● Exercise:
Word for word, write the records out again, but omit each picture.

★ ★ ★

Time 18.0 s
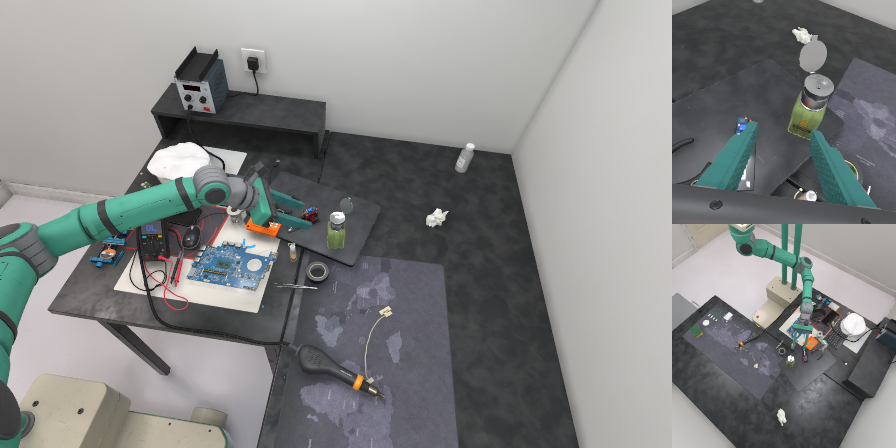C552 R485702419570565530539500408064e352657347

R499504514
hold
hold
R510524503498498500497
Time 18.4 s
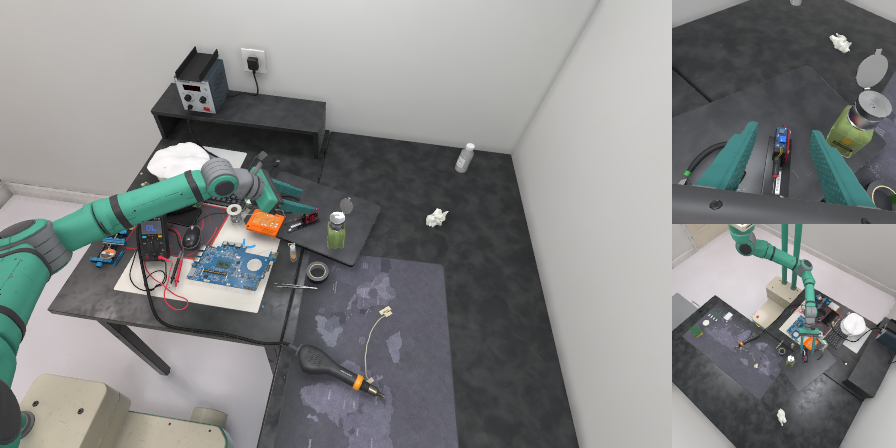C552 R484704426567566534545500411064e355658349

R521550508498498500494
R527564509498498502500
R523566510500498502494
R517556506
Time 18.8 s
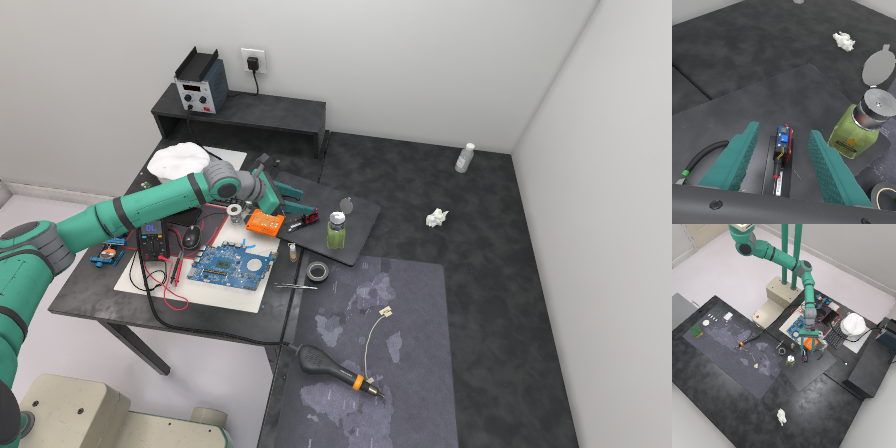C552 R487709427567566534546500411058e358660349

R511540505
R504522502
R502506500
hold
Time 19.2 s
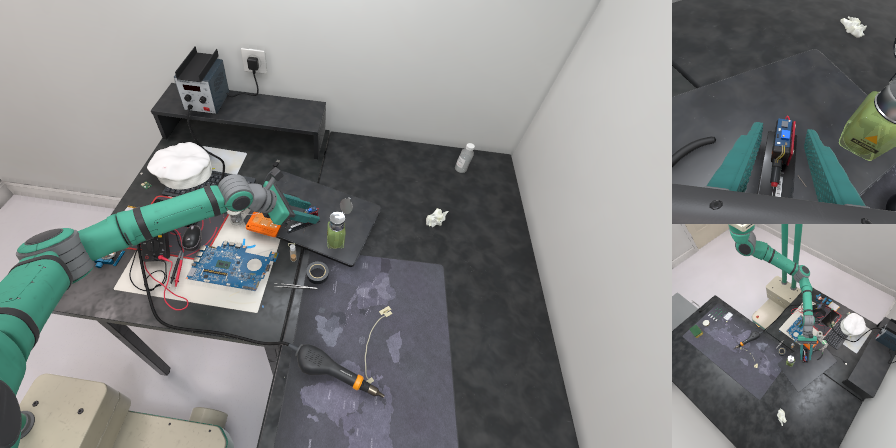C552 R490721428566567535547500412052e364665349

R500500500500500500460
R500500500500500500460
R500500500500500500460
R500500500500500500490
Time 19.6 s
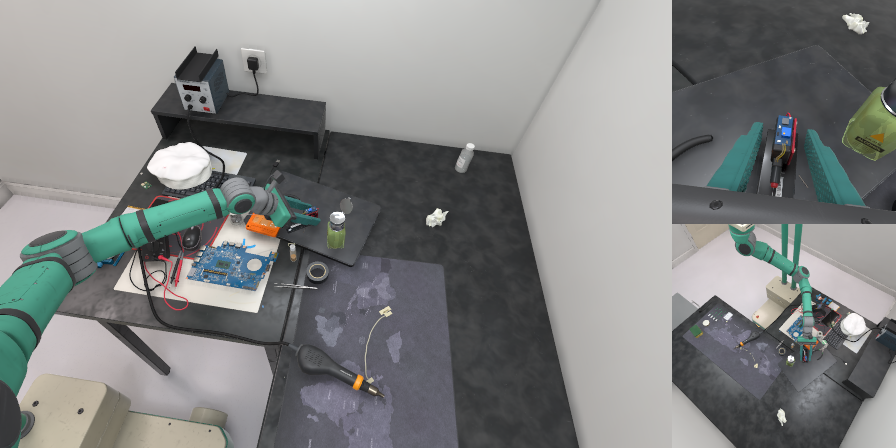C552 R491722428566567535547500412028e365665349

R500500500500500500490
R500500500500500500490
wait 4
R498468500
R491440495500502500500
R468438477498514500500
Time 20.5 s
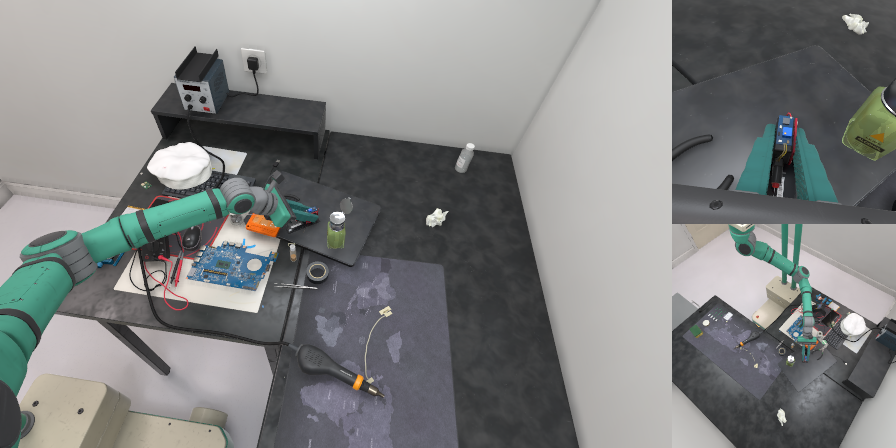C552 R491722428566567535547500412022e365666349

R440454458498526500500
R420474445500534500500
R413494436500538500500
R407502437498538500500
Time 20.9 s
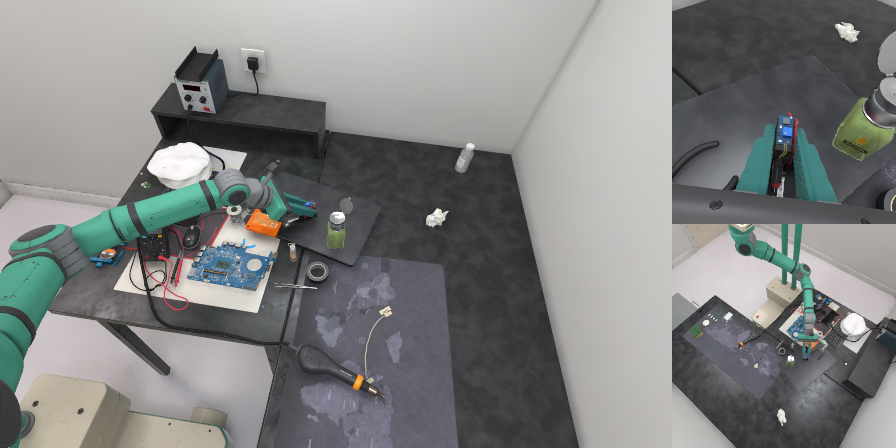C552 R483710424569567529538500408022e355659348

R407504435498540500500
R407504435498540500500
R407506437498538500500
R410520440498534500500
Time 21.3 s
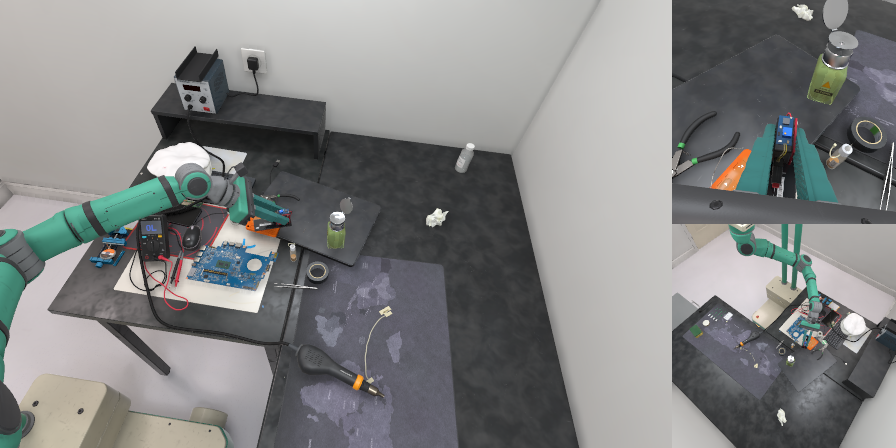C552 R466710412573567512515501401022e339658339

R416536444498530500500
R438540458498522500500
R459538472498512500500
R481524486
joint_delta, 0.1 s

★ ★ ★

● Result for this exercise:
Time 18.0 s
C552 R485702419570565530539500408064e352657347

R499504514
hold
hold
R510524503498498500497
Time 18.4 s
C552 R484704426567566534545500411064e355658349

R521550508498498500494
R527564509498498502500
R523566510500498502494
R517556506
Time 18.8 s
C552 R487709427567566534546500411058e358660349

R511540505
R504522502
R502506500
hold
Time 19.2 s
C552 R490721428566567535547500412052e364665349

R500500500500500500460
R500500500500500500460
R500500500500500500460
R500500500500500500490
Time 19.6 s
C552 R491722428566567535547500412028e365665349

R500500500500500500490
R500500500500500500490
wait 4
R498468500
R491440495500502500500
R468438477498514500500
Time 20.5 s
C552 R491722428566567535547500412022e365666349

R440454458498526500500
R420474445500534500500
R413494436500538500500
R407502437498538500500
Time 20.9 s
C552 R483710424569567529538500408022e355659348

R407504435498540500500
R407504435498540500500
R407506437498538500500
R410520440498534500500
Time 21.3 s
C552 R466710412573567512515501401022e339658339

R416536444498530500500
R438540458498522500500
R459538472498512500500
R481524486
joint_delta, 0.1 s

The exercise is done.